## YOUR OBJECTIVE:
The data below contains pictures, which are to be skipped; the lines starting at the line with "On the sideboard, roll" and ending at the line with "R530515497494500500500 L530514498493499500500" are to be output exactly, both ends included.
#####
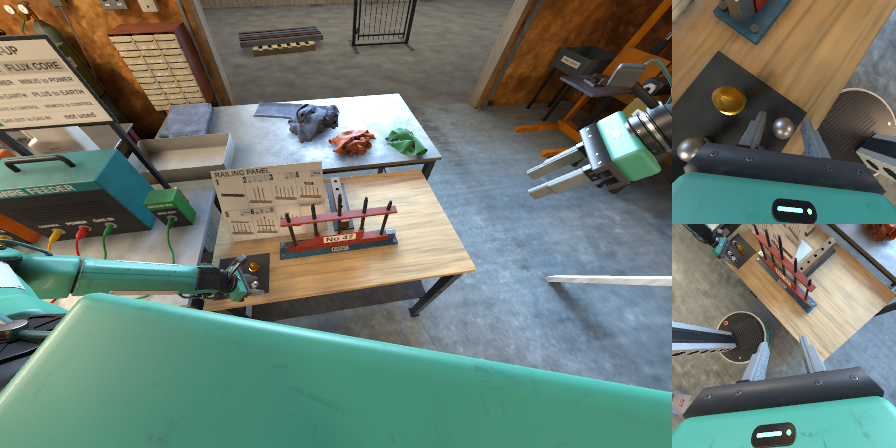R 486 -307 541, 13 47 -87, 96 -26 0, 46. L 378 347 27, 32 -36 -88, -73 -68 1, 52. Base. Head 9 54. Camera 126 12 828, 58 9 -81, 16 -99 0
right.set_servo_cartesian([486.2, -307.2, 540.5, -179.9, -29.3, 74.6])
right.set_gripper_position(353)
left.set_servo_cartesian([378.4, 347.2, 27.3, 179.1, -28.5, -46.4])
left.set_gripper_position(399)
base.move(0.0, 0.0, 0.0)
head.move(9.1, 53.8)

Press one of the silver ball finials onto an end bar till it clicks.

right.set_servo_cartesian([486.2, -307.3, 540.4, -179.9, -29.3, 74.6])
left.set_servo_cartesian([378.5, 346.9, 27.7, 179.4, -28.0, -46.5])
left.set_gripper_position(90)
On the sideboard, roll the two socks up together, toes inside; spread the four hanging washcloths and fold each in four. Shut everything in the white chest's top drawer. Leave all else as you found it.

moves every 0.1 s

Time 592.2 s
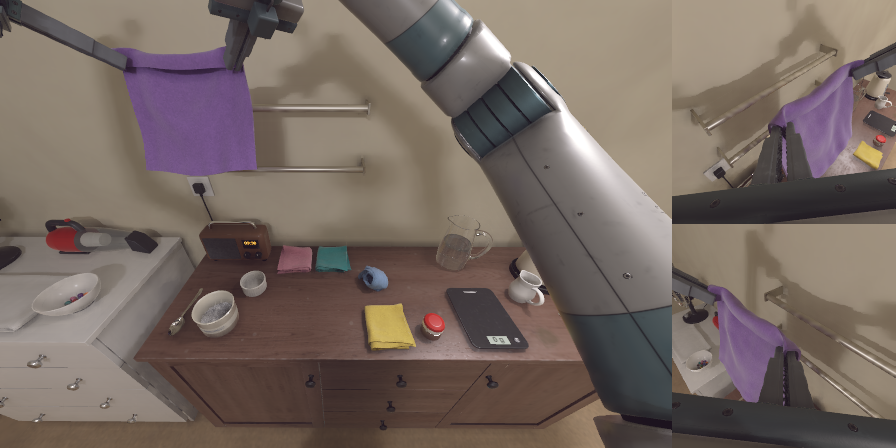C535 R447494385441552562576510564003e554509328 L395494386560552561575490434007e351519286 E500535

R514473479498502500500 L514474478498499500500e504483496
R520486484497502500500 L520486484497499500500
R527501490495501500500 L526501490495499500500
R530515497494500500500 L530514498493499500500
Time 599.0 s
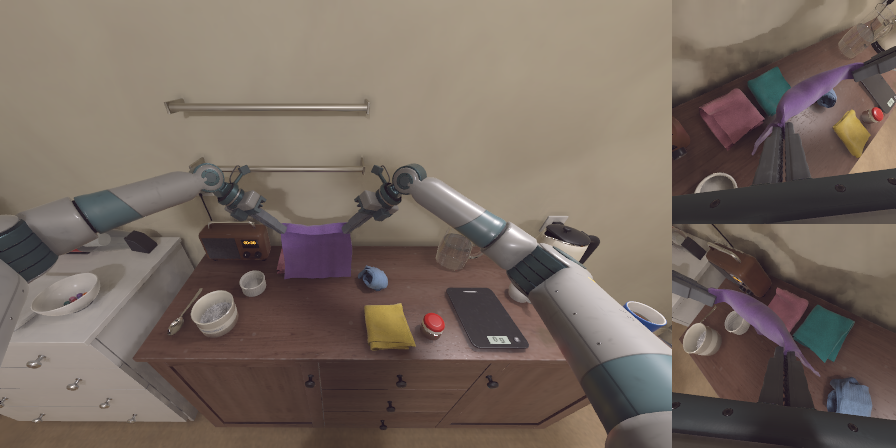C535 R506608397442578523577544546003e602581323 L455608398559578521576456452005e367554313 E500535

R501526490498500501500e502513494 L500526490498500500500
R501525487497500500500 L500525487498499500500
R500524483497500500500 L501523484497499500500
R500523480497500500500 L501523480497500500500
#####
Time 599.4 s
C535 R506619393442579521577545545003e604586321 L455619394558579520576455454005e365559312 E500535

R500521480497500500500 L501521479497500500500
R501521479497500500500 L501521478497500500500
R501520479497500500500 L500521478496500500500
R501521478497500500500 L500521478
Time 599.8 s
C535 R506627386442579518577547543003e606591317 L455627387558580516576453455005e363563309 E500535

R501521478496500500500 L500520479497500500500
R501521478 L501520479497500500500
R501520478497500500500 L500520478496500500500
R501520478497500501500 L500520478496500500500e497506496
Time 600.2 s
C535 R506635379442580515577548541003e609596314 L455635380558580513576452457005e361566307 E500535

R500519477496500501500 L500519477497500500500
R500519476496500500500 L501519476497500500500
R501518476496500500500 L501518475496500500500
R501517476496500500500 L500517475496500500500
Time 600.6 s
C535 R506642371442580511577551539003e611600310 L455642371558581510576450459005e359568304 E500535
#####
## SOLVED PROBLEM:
On the sideboard, roll the two socks up together, toes inside; spread the four hanging washcloths and fold each in four. Shut everything in the white chest's top drawer. Leave all else as you found it.

moves every 0.1 s

Time 592.2 s
C535 R447494385441552562576510564003e554509328 L395494386560552561575490434007e351519286 E500535

R514473479498502500500 L514474478498499500500e504483496
R520486484497502500500 L520486484497499500500
R527501490495501500500 L526501490495499500500
R530515497494500500500 L530514498493499500500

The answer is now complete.